If [[n_in]] is also set and [[i]] is less or equal to [[n_in]],
replace [[#i]] only by the first entry of [[pl_insert]], and insert
the remainder after entry [[n_in]].
<<PDG arrays: pdg list: TBP>>=
procedure :: replace => pdg_list_replace
<<PDG arrays: procedures>>=
function pdg_list_replace (pl, i, pl_insert, n_in) result (pl_out)
type(pdg_list_t) :: pl_out
class(pdg_list_t), intent(in) :: pl
integer, intent(in) :: i
class(pdg_list_t), intent(in) :: pl_insert
integer, intent(in), optional :: n_in
integer :: n, n_insert, n_out, k
n = pl%get_size ()
n_insert = pl_insert%get_size ()
n_out = n + n_insert - 1
call pl_out%init (n_out)
! if (allocated (pl%a)) then
do k = 1, i - 1
pl_out%a(k) = pl%a(k)
end do
! end if
if (present (n_in)) then
pl_out%a(i) = pl_insert%a(1)
do k = i + 1, n_in
pl_out%a(k) = pl%a(k)
end do
do k = 1, n_insert - 1
pl_out%a(n_in+k) = pl_insert%a(1+k)
end do
do k = 1, n - n_in
pl_out%a(n_in+k+n_insert-1) = pl%a(n_in+k)
end do
else
! if (allocated (pl_insert%a)) then
do k = 1, n_insert
pl_out%a(i-1+k) = pl_insert%a(k)
end do
! end if
! if (allocated (pl%a)) then
do k = 1, n - i
pl_out%a(i+n_insert-1+k) = pl%a(i+k)
end do
end if
! end if
end function pdg_list_replace
@ %def pdg_list_replace
@
<<PDG arrays: pdg list: TBP>>=
procedure :: fusion => pdg_list_fusion
<<PDG arrays: procedures>>=
function pdg_list_fusion (pl, pl_insert, i, check_if_existing) result (pl_out)
type(pdg_list_t) :: pl_out
class(pdg_list_t), intent(in) :: pl
type(pdg_list_t), intent(in) :: pl_insert
integer, intent(in) :: i
logical, intent(in) :: check_if_existing
integer :: n, n_insert, k, n_out
logical :: new_pdg
n = pl%get_size ()
n_insert = pl_insert%get_size ()
new_pdg = .not. check_if_existing .or. &
(.not. any (pl%search_for_particle (pl_insert%a(1)%pdg)))
call pl_out%init (n + n_insert - 1)
do k = 1, n
if (new_pdg .and. k == i) then
pl_out%a(k) = pl%a(k)%add (pl_insert%a(1))
else
pl_out%a(k) = pl%a(k)
end if
end do
do k = n + 1, n + n_insert - 1
pl_out%a(k) = pl_insert%a(k-n)
end do
end function pdg_list_fusion
@ %def pdg_list_fusion
@
<<PDG arrays: pdg list: TBP>>=
procedure :: get_pdg_sizes => pdg_list_get_pdg_sizes
<<PDG arrays: procedures>>=
function pdg_list_get_pdg_sizes (pl) result (i_size)

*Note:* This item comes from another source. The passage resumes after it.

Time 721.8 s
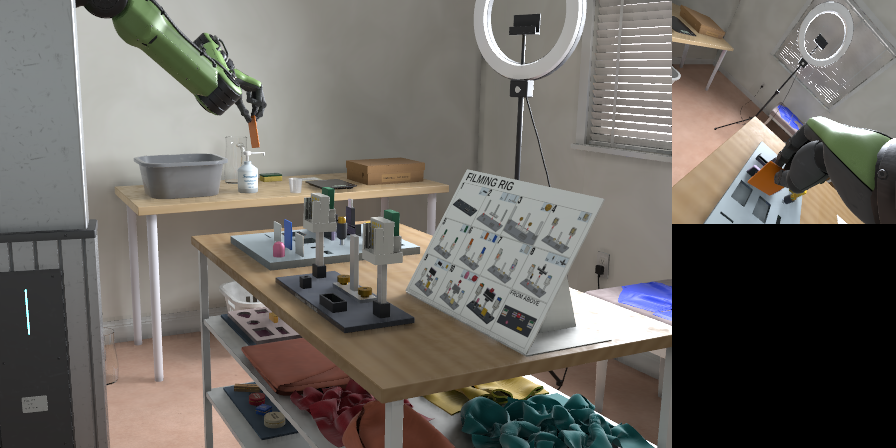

integer, dimension(:), allocatable :: i_size
class(pdg_list_t), intent(in) :: pl
integer :: i, n
n = pl%get_size ()
allocate (i_size (n))
do i = 1, n
i_size(i) = size (pl%a(i)%pdg)
end do
end function pdg_list_get_pdg_sizes
@ %def pdg_list_get_pdg_sizes
@ Replace the entries of [[pl]] by the matching entries of [[pl_match]], one by
one. This is done in-place. If there is no match, return failure.
<<PDG arrays: pdg list: TBP>>=
procedure :: match_replace => pdg_list_match_replace
<<PDG arrays: procedures>>=
subroutine pdg_list_match_replace (pl, pl_match, success)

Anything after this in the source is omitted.